In April 2006 the band released a single "Want me to sing to you," the video for which was released in May the same year, filmed by the leading Ukrainian music video maker Viktor Priduvalov, who decided to connect the story clips of the band "Korni" and Victoria Daineko.

=== 2007–2011: Artemyev and Astashenok's departure and the group becoming a trio ===
In early 2007, the band released the song "Close Your Eyes" ("To You"), included on the soundtrack of the movie ″Waiting for a Miracle″. At the end of the summer, a music video was shot for the song "She's Lucky," directed again by Viktor Priduvalov.

In 2008, the band toured in the United States.
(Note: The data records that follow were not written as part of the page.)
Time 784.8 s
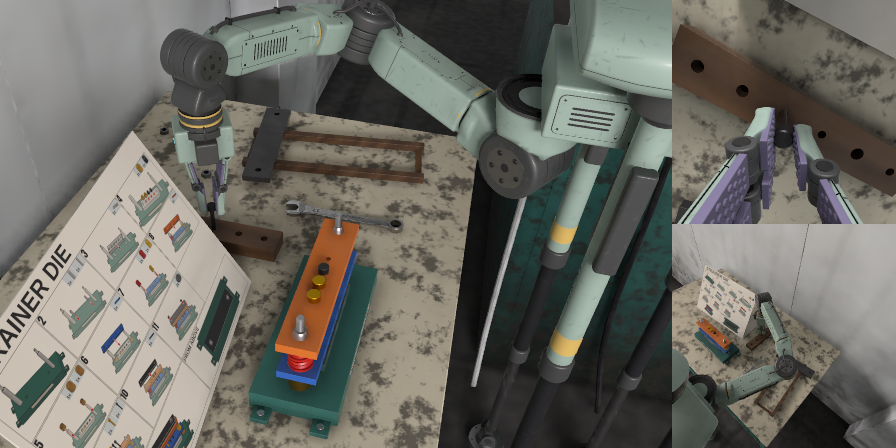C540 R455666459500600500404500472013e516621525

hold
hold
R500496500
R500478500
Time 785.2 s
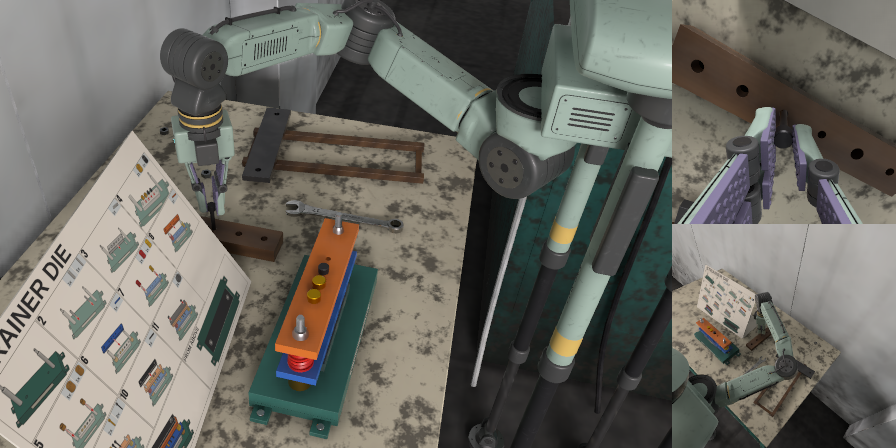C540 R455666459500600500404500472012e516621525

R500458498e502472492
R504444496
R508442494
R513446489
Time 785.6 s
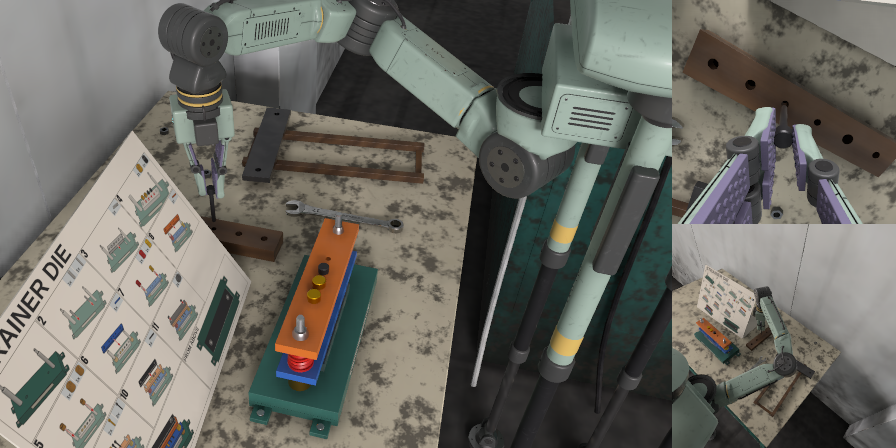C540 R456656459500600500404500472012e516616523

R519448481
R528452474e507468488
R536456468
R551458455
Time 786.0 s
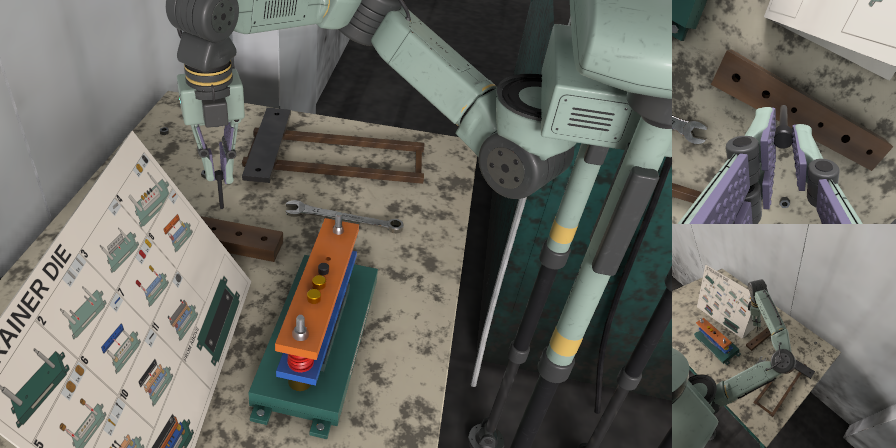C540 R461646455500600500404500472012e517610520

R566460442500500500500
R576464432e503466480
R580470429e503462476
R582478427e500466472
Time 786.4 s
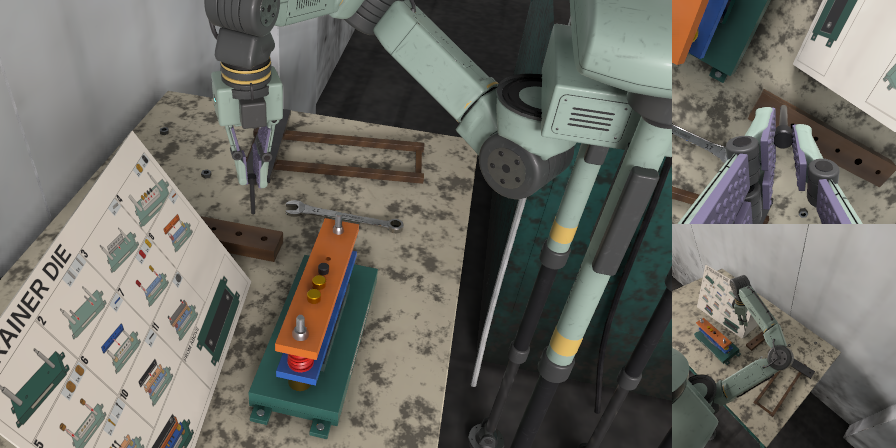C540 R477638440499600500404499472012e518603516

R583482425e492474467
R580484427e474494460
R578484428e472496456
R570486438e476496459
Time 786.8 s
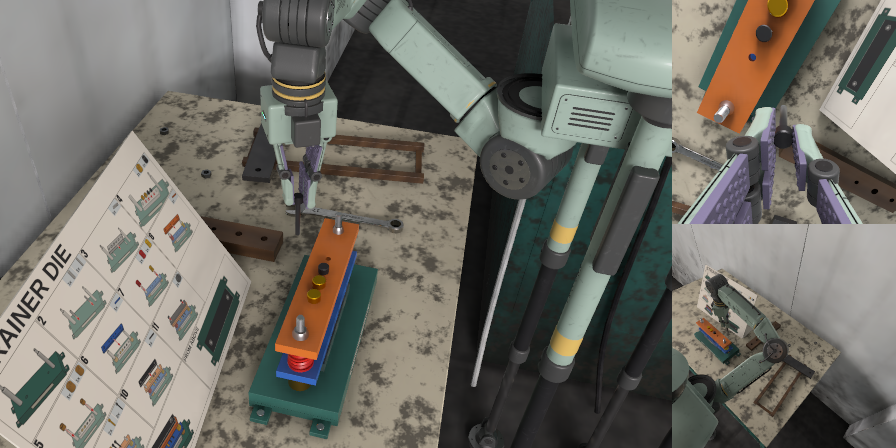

In April 2010, the band recorded the single "It Can't Be" with the band's new soloist. In June 2010, the group became a trio: Alexander Berdnikov, Alexei Kabanov and Dmitry Pakulichev, due to the departure of Pavel Artemyev and Alexander Astashonok at their own initiative.

==Discography==
- Na veka (2003)
- Dnevniki (2005)

==OST's==
- "S dnem rozhdeniya Vika" - used in the Russian version OST of Grand Theft Auto: Vice City
- "Naperegonki s vetrom" - used in the OST to television film "Kadetstvo"
- "Ty uznaesh ee" - used in the OST of comedy television film "Schastlivy vmeste".
- "Nasha Masha" - used in the OST of film "Nasha Masha i volshebniy oreh".
- "Zakrit' glaza" - used in the OST of film "V ozhidanii chuda".